A few examples of that success can be found in the personal stories shared by staff on a video.
One student, described as a “quiet hoodie kid” who had nothing to say, came from a single-parent home and claimed affiliation with a local gang. His grades were all failing.
“We began to speak to him and love him and tell him who he could be,” said staff member Miriam Burgess. She said being around her son, who works in the pod, offered the student a positive male role model.
Within a couple of weeks, his “F’s” became “B’s” and “A’s” and he started talking.
“Now he runs through the pod like he owns it,” Burgess said. The boy’s mother told Burgess that he renounced his gang affiliation and “his whole demeanor is different.”
When another student joined one of the pods, he had been to class only four times since the beginning of the pandemic. He had forgotten how to read, did not know his math facts, and could not remember the order of the alphabet.
“He has gone from reading 35 words per minute to 102 words per minute,” said pod staffer Brittany Meilinger.
Then there were the three siblings who were in the custody of grandparents who also were raising a set of kindergarten twin siblings.
“Their grandmother had no hope of keeping up with all five children and their assignments,” pod staffer J.P. Camp said. “The pod has been life-changing for this family.”
Success stories like those earned the project a place on the list of 20 semi-finalists for the STOP Award.

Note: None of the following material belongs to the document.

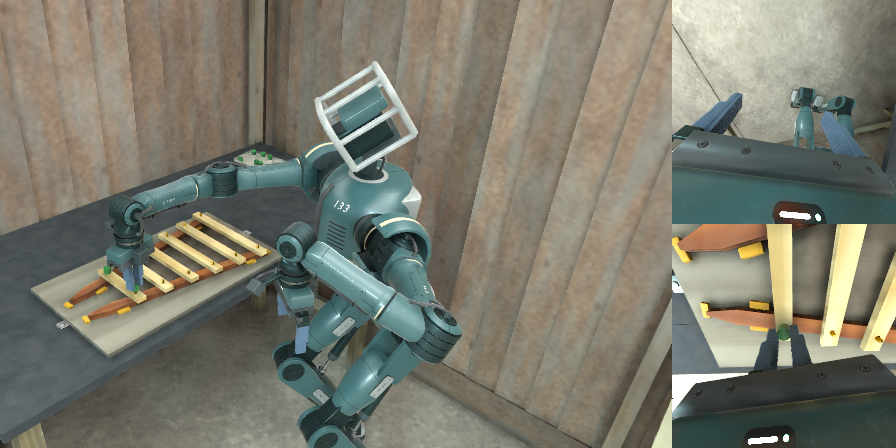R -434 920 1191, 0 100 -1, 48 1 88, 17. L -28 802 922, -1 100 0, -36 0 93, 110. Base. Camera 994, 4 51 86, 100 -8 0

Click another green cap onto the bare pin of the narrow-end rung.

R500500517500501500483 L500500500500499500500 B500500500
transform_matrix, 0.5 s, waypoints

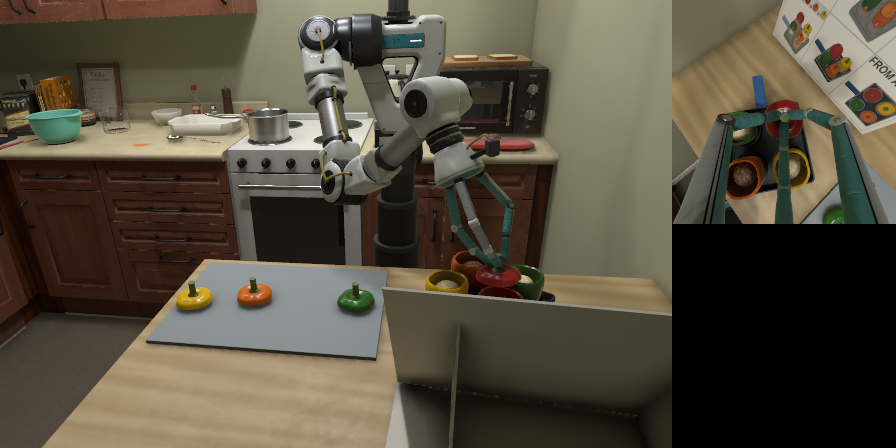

Sponsored by the Center for Education Reform and Forbes, it awarded a $1 million prize to an education provider, exceptional group of people, or organization that demonstrated accomplishment during the coronavirus pandemic by providing an education experience that was “Sustainable, Transformational, Outstanding, and Permissionless.”
Despite the success, Sherer’s pandemic pods ended when local schools reopened in August 2021. Although the pods were closed, church volunteers continued their work in education, logging more than 400 tutoring hours at local public schools so far this year.
Sherer said the experience offered valuable insights about the future of education and inspired the Greenville pod organizers to think even bigger.
The coalition is now working to open a network of private, hybrid, community-based schools that will serve the poorest regions of South Carolina.
“These smaller networks have the potential to drive a new era of innovation. We are re-imagining the entire in-person learning experience, and our partners are lining up,” Sherer said.